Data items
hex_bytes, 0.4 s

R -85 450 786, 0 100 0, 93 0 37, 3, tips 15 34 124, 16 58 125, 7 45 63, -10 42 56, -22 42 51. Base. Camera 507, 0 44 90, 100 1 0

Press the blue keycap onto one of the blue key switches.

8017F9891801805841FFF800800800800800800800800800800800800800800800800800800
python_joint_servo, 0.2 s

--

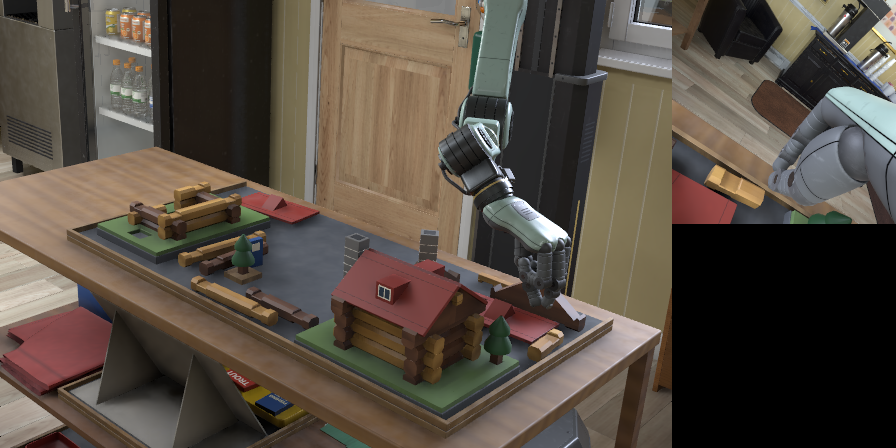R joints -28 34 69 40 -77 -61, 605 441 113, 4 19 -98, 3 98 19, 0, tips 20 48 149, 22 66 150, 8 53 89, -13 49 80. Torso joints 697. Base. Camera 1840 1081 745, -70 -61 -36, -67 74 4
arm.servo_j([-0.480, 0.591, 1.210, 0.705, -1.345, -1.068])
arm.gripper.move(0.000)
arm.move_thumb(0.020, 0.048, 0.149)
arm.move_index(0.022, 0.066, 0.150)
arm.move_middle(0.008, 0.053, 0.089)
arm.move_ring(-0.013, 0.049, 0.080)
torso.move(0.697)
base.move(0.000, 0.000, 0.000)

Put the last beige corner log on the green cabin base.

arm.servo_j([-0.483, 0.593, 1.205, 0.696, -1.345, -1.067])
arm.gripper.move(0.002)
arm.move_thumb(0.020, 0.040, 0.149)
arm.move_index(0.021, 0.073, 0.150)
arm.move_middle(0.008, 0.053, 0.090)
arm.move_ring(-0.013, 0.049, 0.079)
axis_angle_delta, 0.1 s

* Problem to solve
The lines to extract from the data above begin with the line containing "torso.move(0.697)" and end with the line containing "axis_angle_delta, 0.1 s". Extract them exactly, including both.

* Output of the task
torso.move(0.697)
base.move(0.000, 0.000, 0.000)

Put the last beige corner log on the green cabin base.

arm.servo_j([-0.483, 0.593, 1.205, 0.696, -1.345, -1.067])
arm.gripper.move(0.002)
arm.move_thumb(0.020, 0.040, 0.149)
arm.move_index(0.021, 0.073, 0.150)
arm.move_middle(0.008, 0.053, 0.090)
arm.move_ring(-0.013, 0.049, 0.079)
axis_angle_delta, 0.1 s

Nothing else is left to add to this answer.